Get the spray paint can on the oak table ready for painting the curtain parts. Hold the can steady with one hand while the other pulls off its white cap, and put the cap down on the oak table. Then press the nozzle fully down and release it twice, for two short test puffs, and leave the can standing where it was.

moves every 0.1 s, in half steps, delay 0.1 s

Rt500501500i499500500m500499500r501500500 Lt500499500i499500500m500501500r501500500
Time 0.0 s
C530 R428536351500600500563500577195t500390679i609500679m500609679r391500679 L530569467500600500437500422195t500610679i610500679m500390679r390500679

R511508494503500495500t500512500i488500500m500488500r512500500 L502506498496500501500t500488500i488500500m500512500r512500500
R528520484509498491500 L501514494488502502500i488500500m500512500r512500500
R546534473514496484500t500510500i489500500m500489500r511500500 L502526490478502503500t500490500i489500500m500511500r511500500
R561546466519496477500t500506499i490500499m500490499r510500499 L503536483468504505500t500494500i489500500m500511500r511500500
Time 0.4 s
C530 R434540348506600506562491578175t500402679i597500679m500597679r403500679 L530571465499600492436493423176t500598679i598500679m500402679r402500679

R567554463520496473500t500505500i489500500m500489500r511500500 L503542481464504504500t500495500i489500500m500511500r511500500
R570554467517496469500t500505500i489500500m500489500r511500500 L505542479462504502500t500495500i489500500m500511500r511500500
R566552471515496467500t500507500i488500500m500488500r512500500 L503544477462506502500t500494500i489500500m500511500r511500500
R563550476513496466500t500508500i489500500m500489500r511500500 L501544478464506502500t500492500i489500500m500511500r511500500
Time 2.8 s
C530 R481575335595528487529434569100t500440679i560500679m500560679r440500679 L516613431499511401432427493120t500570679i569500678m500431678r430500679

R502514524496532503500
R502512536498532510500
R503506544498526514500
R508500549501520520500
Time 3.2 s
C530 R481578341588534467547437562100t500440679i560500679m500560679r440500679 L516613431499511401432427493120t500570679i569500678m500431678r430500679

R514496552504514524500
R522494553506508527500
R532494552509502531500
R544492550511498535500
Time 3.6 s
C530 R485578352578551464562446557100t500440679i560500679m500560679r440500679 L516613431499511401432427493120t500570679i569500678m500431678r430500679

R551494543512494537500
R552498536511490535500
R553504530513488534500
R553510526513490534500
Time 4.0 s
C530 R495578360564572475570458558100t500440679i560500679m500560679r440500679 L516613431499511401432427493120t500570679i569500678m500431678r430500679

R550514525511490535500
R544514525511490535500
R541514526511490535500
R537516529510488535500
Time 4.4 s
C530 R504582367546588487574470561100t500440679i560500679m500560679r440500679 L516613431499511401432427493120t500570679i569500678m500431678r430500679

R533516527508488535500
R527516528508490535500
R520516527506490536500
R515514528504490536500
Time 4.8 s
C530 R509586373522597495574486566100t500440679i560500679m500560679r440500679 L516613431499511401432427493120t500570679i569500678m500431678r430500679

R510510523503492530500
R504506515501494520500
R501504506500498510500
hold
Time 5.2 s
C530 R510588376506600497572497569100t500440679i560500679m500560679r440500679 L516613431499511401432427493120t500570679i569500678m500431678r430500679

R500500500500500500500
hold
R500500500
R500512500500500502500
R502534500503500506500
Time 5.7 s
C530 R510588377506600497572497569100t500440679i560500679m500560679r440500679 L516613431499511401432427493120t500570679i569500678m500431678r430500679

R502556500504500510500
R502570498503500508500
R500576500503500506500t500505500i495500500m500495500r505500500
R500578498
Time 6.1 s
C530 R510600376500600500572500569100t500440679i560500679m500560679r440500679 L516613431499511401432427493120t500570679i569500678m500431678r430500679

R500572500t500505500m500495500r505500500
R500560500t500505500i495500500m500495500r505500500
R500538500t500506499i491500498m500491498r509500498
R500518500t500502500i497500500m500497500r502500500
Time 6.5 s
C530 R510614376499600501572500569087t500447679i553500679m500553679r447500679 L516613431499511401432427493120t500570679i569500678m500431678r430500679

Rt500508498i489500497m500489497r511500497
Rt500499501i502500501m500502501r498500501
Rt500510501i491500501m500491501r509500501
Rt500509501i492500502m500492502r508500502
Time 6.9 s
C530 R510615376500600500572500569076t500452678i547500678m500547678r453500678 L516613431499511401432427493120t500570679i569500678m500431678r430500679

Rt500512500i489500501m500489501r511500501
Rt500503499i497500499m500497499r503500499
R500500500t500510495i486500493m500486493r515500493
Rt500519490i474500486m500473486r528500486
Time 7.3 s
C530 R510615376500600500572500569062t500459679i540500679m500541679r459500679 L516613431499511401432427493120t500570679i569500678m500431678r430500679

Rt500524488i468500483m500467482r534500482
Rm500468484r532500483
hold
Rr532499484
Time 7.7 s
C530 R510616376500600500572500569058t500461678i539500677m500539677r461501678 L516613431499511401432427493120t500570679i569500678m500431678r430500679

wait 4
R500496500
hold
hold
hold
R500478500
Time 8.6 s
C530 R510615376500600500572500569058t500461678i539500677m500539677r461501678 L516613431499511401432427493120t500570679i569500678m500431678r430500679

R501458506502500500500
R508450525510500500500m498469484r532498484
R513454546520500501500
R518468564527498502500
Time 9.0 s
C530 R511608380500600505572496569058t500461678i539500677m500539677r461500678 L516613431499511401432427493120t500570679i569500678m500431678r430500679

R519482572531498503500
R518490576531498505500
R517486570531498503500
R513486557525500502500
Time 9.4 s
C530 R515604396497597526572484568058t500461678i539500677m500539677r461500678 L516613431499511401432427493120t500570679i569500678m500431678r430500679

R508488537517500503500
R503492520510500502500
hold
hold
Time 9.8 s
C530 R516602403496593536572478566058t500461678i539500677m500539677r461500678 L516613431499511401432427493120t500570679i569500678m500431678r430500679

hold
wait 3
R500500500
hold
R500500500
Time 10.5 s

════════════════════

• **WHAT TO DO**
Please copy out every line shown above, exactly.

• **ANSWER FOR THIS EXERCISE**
Get the spray paint can on the oak table ready for painting the curtain parts. Hold the can steady with one hand while the other pulls off its white cap, and put the cap down on the oak table. Then press the nozzle fully down and release it twice, for two short test puffs, and leave the can standing where it was.

moves every 0.1 s, in half steps, delay 0.1 s

Rt500501500i499500500m500499500r501500500 Lt500499500i499500500m500501500r501500500
Time 0.0 s
C530 R428536351500600500563500577195t500390679i609500679m500609679r391500679 L530569467500600500437500422195t500610679i610500679m500390679r390500679

R511508494503500495500t500512500i488500500m500488500r512500500 L502506498496500501500t500488500i488500500m500512500r512500500
R528520484509498491500 L501514494488502502500i488500500m500512500r512500500
R546534473514496484500t500510500i489500500m500489500r511500500 L502526490478502503500t500490500i489500500m500511500r511500500
R561546466519496477500t500506499i490500499m500490499r510500499 L503536483468504505500t500494500i489500500m500511500r511500500
Time 0.4 s
C530 R434540348506600506562491578175t500402679i597500679m500597679r403500679 L530571465499600492436493423176t500598679i598500679m500402679r402500679

R567554463520496473500t500505500i489500500m500489500r511500500 L503542481464504504500t500495500i489500500m500511500r511500500
R570554467517496469500t500505500i489500500m500489500r511500500 L505542479462504502500t500495500i489500500m500511500r511500500
R566552471515496467500t500507500i488500500m500488500r512500500 L503544477462506502500t500494500i489500500m500511500r511500500
R563550476513496466500t500508500i489500500m500489500r511500500 L501544478464506502500t500492500i489500500m500511500r511500500
Time 2.8 s
C530 R481575335595528487529434569100t500440679i560500679m500560679r440500679 L516613431499511401432427493120t500570679i569500678m500431678r430500679

R502514524496532503500
R502512536498532510500
R503506544498526514500
R508500549501520520500
Time 3.2 s
C530 R481578341588534467547437562100t500440679i560500679m500560679r440500679 L516613431499511401432427493120t500570679i569500678m500431678r430500679

R514496552504514524500
R522494553506508527500
R532494552509502531500
R544492550511498535500
Time 3.6 s
C530 R485578352578551464562446557100t500440679i560500679m500560679r440500679 L516613431499511401432427493120t500570679i569500678m500431678r430500679

R551494543512494537500
R552498536511490535500
R553504530513488534500
R553510526513490534500
Time 4.0 s
C530 R495578360564572475570458558100t500440679i560500679m500560679r440500679 L516613431499511401432427493120t500570679i569500678m500431678r430500679

R550514525511490535500
R544514525511490535500
R541514526511490535500
R537516529510488535500
Time 4.4 s
C530 R504582367546588487574470561100t500440679i560500679m500560679r440500679 L516613431499511401432427493120t500570679i569500678m500431678r430500679

R533516527508488535500
R527516528508490535500
R520516527506490536500
R515514528504490536500
Time 4.8 s
C530 R509586373522597495574486566100t500440679i560500679m500560679r440500679 L516613431499511401432427493120t500570679i569500678m500431678r430500679

R510510523503492530500
R504506515501494520500
R501504506500498510500
hold
Time 5.2 s
C530 R510588376506600497572497569100t500440679i560500679m500560679r440500679 L516613431499511401432427493120t500570679i569500678m500431678r430500679

R500500500500500500500
hold
R500500500
R500512500500500502500
R502534500503500506500
Time 5.7 s
C530 R510588377506600497572497569100t500440679i560500679m500560679r440500679 L516613431499511401432427493120t500570679i569500678m500431678r430500679

R502556500504500510500
R502570498503500508500
R500576500503500506500t500505500i495500500m500495500r505500500
R500578498
Time 6.1 s
C530 R510600376500600500572500569100t500440679i560500679m500560679r440500679 L516613431499511401432427493120t500570679i569500678m500431678r430500679

R500572500t500505500m500495500r505500500
R500560500t500505500i495500500m500495500r505500500
R500538500t500506499i491500498m500491498r509500498
R500518500t500502500i497500500m500497500r502500500
Time 6.5 s
C530 R510614376499600501572500569087t500447679i553500679m500553679r447500679 L516613431499511401432427493120t500570679i569500678m500431678r430500679

Rt500508498i489500497m500489497r511500497
Rt500499501i502500501m500502501r498500501
Rt500510501i491500501m500491501r509500501
Rt500509501i492500502m500492502r508500502
Time 6.9 s
C530 R510615376500600500572500569076t500452678i547500678m500547678r453500678 L516613431499511401432427493120t500570679i569500678m500431678r430500679

Rt500512500i489500501m500489501r511500501
Rt500503499i497500499m500497499r503500499
R500500500t500510495i486500493m500486493r515500493
Rt500519490i474500486m500473486r528500486
Time 7.3 s
C530 R510615376500600500572500569062t500459679i540500679m500541679r459500679 L516613431499511401432427493120t500570679i569500678m500431678r430500679

Rt500524488i468500483m500467482r534500482
Rm500468484r532500483
hold
Rr532499484
Time 7.7 s
C530 R510616376500600500572500569058t500461678i539500677m500539677r461501678 L516613431499511401432427493120t500570679i569500678m500431678r430500679

wait 4
R500496500
hold
hold
hold
R500478500
Time 8.6 s
C530 R510615376500600500572500569058t500461678i539500677m500539677r461501678 L516613431499511401432427493120t500570679i569500678m500431678r430500679

R501458506502500500500
R508450525510500500500m498469484r532498484
R513454546520500501500
R518468564527498502500
Time 9.0 s
C530 R511608380500600505572496569058t500461678i539500677m500539677r461500678 L516613431499511401432427493120t500570679i569500678m500431678r430500679

R519482572531498503500
R518490576531498505500
R517486570531498503500
R513486557525500502500
Time 9.4 s
C530 R515604396497597526572484568058t500461678i539500677m500539677r461500678 L516613431499511401432427493120t500570679i569500678m500431678r430500679

R508488537517500503500
R503492520510500502500
hold
hold
Time 9.8 s
C530 R516602403496593536572478566058t500461678i539500677m500539677r461500678 L516613431499511401432427493120t500570679i569500678m500431678r430500679

hold
wait 3
R500500500
hold
R500500500
Time 10.5 s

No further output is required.